The 2nd International Conference on Drug Discovery & Therapy: Dubai, February 1 - 4, 2010


Session Speaker

GTN in Perimenopause and Menopause – Treatment and Outcome

Branka Nikolic and Ana Mitrovic
Serbia

Gestational Trophoblastic Neoplasms (GTN) are a group of diseases which are known as fertilisation disorders and may appear as complete hydatidiform mole, mole partialis, invasive mole, placental site trophoblastic tumor, and choriocarcinoma. Malignant disease precedes in approximately 50% of patients. All cases of GTN must be registered.
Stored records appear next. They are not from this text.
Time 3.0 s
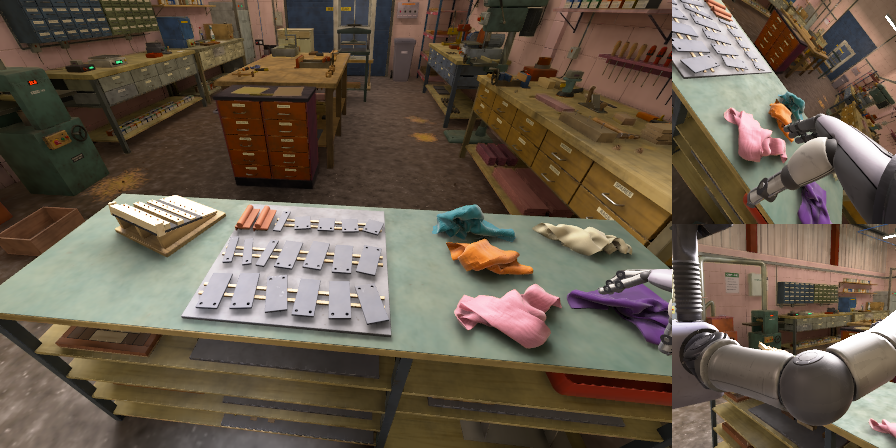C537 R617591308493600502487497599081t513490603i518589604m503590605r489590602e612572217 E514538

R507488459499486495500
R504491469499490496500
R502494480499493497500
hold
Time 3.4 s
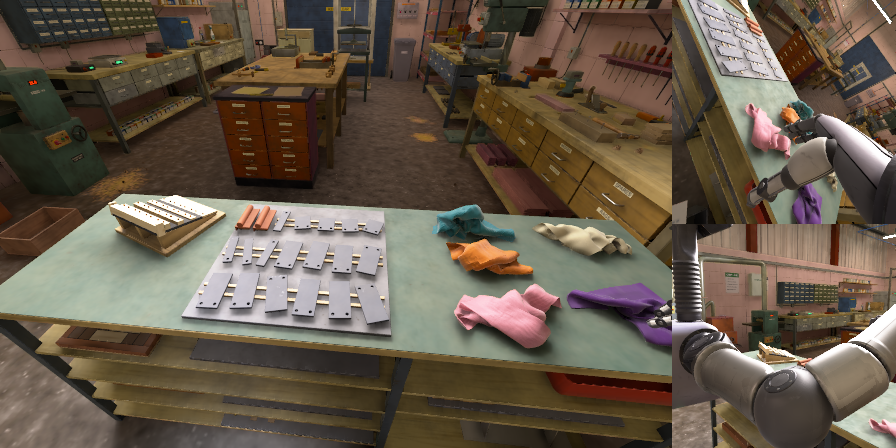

The follow up programme period may last 6 months to 2 years until three sequential beta hCG values are negative (1.2.3.4). The risk of repeated GTN is low but the patient has to be informed that risk is 1:74 (1). GTN can appear even in perimenopausal or menopausal women. That is the reason why each rapid enlargement of uterus especially with uterine bleeding followed with multiple cystic formations (grape like cysts) needs a serious examination on GTN. The patient can complain of nausea, vomiting, painful breasts, hyperthyroidism or hypertension. Legal abortion can precede GTN in perimenopausal women. In the great number of women with GTN, the last pregnancy was 5 or more than 5 years before GTN was diagnosed. In 1999(March-June), unpowerishment Uranium was used during war in Former Yugoslavia. Potential effect on increased number of malignancies including malignant GTN could be analyzed after collecting data from the whole territory of Serbia and countries in the region in the next years. Among all GTN patients hospitalised in our Clinic from 1999 until 2009, nine patients were perimenopausal or menopausal with confirmed GTN with low clinical score. They were clinically, and through laboratory ultrasonographically, examined and staged according to FIGO 2002 recommendations (2.4). Malignant GTN was hystologically confirmed in all cases.